Design Litigation in Indonesia: Another Tale of David and Goliath

PT Perusahaan Gas Negara (Persero) Tbk (PGN) (the Defendant), is an Indonesian company involved in the business of transmission and distribution of natural gas. In 2012, an action for infringement was filed by M Rimba Aritonang (the Plaintiff) in respect of Design No. ID0009708 entitled “Meter Box Adaptor” and was assigned Case No. 73/D.I/2012/ PN.Niaga.Jkt.Pst.

 

On August 12, 2005, M Rimba Aritonang filed a design application with the Directorate General of Intellectual Property (DGIP) under Application No. A00200503388 and Locarno Classification 23-01 claiming the shape, configuration and composition of lines as shown in the representations below.

 

 

 

 

 

 

 

 

 

 

 

 

 

 

 

 

 

 

 

 

 

This design protects natural gas pipe joints from catching fire from flames or through the sun. The industrial design was granted by DGIP on August 28, 2008, under Design No. ID0009708.

 

On November 14, 2012, the Plaintiff registered his suit with the clerk of the Commercial Court at the Central Jakarta District Court. The Plaintiff is a retired employee of the Defendant and claimed that the Defendant had used his design and manufactured products using the said design since 2006, without his permission, as the holder of the Certificate of the Right to an Industrial Design. Consequently, the Plaintiff asked the Defendant to pay compensation for damages in the amount of Rp132.39 billion (US$13.2 million).

 

The Defendant argued that the Plaintiff designed the pipeline protection connection when he was working with the Defendant, hence, for all intents and purposes, the design registration belonged to the Defendant. The records show that the Plaintiff worked with the Defendant from 1967 to 1997 and that the disputed design was conceived in 1990 when the Plaintiff was still under the employ of the Defendant.

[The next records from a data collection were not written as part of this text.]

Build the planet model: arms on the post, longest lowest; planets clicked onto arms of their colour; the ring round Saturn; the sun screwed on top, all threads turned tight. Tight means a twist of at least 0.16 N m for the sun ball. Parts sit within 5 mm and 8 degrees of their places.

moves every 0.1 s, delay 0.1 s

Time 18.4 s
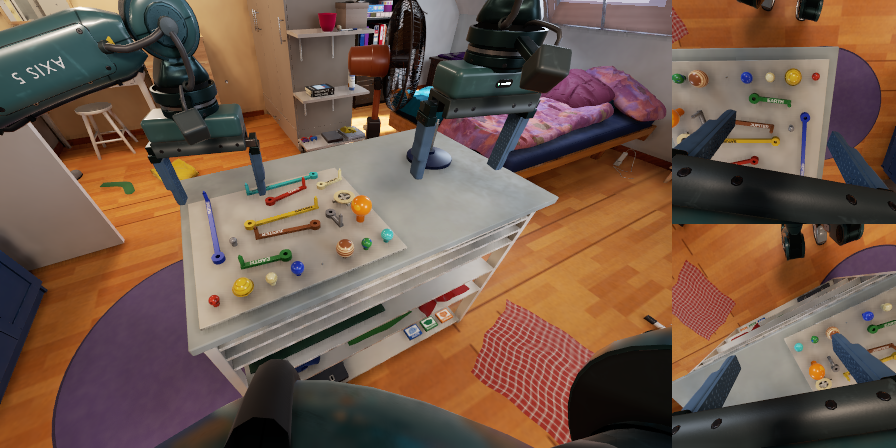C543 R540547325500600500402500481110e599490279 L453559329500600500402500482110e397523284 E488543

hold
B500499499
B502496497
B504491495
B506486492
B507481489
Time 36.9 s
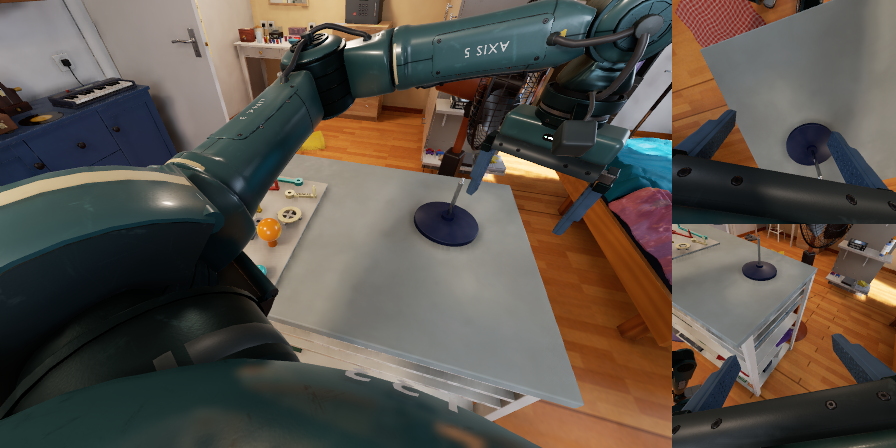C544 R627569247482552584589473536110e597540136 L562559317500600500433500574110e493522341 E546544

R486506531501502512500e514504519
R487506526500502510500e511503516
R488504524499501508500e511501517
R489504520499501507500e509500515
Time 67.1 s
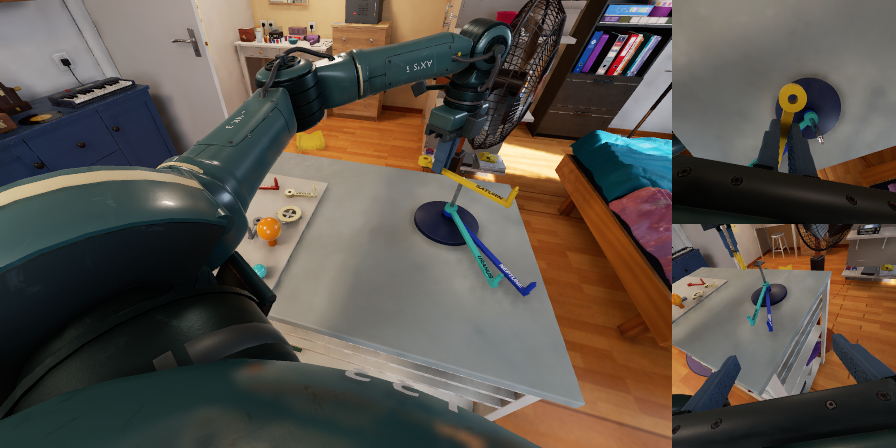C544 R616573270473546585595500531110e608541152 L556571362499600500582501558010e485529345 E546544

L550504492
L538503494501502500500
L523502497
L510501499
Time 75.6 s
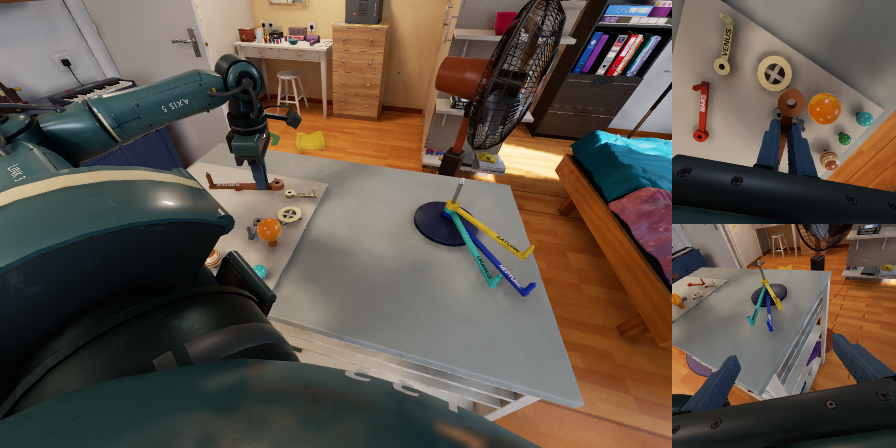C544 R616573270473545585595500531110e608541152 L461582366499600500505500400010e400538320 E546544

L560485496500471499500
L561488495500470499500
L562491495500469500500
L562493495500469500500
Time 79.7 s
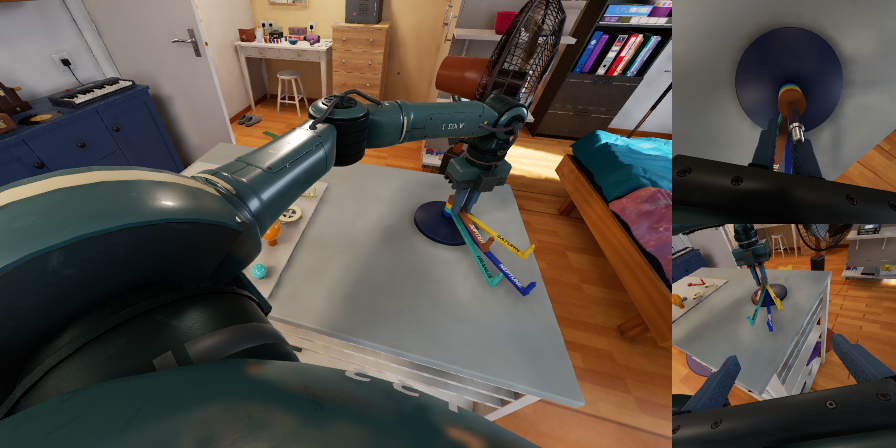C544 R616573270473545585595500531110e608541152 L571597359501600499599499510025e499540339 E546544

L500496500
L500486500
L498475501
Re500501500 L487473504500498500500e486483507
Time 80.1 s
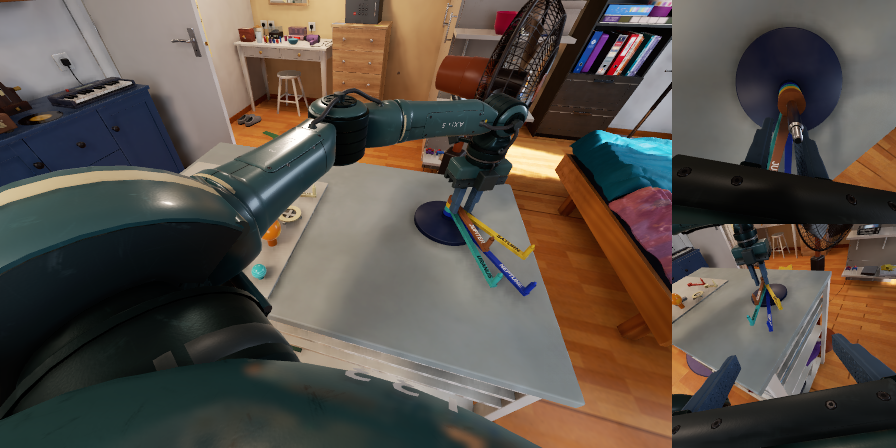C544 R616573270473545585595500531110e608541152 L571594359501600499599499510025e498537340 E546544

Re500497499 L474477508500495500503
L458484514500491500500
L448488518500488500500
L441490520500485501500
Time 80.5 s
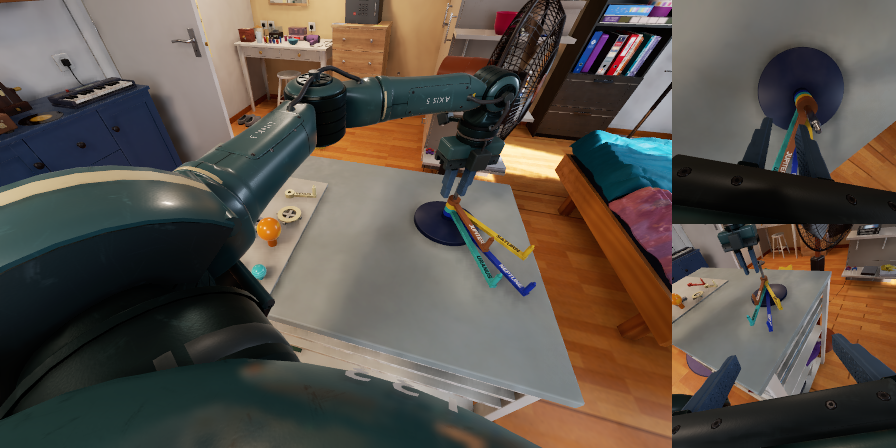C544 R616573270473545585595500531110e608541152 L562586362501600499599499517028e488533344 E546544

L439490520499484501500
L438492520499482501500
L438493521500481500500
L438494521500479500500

Additional defenses were raised on the basis that the design registration should not have been granted by the DGIP as it has absolutely no uniqueness or distinctiveness over prior disclosures, thus lacking novelty.

 

The Plaintiff’s lawyer confirmed that his client had worked with the Defendant. However, he argued that his client had designed a different and novel adaptor which qualified for design registration. He also explained that before his client got exclusive rights, DGIP had published the registration. During the specified period, the Defendant had never filed an opposition.

 

After due consideration of the arguments and evidence submitted by the parties, the Commercial Court of Central Jakarta rendered judgment on April 4, 2013, in favour of the Plaintiff and concluded that the Defendant indeed infringed the industrial design. The judges decided that the Defendant pay Rp180 million (US$18,000) as compensation.

 

This case illustrates the importance of protecting intellectual property rights at the onset. The issue of ownership could have been avoided had the Defendant registered the original design when it was conceived. Indonesia adopts the first to file system. Accordingly, it is open to third parties to copy a concept and file the application before the owner, thus depriving the actual owner of its proprietary rights.